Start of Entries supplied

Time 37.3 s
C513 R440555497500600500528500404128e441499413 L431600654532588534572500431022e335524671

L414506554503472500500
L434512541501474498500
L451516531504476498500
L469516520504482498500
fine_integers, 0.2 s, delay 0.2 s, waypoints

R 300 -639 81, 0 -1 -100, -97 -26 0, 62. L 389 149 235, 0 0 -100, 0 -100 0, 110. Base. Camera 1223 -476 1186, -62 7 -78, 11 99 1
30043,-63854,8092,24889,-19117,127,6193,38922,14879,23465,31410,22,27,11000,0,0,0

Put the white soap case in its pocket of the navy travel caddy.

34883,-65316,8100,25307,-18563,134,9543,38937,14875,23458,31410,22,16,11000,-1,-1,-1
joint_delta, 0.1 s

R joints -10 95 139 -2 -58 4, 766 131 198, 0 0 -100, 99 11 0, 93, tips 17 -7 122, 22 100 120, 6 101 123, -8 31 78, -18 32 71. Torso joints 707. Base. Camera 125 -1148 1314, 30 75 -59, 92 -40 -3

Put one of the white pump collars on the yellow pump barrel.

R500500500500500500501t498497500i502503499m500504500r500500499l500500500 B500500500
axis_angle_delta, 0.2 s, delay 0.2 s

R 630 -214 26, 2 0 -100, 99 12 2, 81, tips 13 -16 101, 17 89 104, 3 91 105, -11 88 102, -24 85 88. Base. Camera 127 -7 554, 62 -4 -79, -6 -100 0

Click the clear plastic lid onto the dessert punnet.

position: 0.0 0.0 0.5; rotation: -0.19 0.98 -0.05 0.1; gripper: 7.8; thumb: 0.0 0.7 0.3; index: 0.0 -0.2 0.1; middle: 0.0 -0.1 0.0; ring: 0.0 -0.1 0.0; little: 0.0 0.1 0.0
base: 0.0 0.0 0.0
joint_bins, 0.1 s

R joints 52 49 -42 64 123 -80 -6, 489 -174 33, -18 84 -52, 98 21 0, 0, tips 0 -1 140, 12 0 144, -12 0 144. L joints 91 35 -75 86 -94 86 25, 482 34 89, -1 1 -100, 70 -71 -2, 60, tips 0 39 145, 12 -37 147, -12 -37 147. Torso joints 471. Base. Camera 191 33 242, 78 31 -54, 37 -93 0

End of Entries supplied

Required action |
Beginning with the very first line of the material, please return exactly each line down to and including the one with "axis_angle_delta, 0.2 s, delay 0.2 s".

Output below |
Time 37.3 s
C513 R440555497500600500528500404128e441499413 L431600654532588534572500431022e335524671

L414506554503472500500
L434512541501474498500
L451516531504476498500
L469516520504482498500
fine_integers, 0.2 s, delay 0.2 s, waypoints

R 300 -639 81, 0 -1 -100, -97 -26 0, 62. L 389 149 235, 0 0 -100, 0 -100 0, 110. Base. Camera 1223 -476 1186, -62 7 -78, 11 99 1
30043,-63854,8092,24889,-19117,127,6193,38922,14879,23465,31410,22,27,11000,0,0,0

Put the white soap case in its pocket of the navy travel caddy.

34883,-65316,8100,25307,-18563,134,9543,38937,14875,23458,31410,22,16,11000,-1,-1,-1
joint_delta, 0.1 s

R joints -10 95 139 -2 -58 4, 766 131 198, 0 0 -100, 99 11 0, 93, tips 17 -7 122, 22 100 120, 6 101 123, -8 31 78, -18 32 71. Torso joints 707. Base. Camera 125 -1148 1314, 30 75 -59, 92 -40 -3

Put one of the white pump collars on the yellow pump barrel.

R500500500500500500501t498497500i502503499m500504500r500500499l500500500 B500500500
axis_angle_delta, 0.2 s, delay 0.2 s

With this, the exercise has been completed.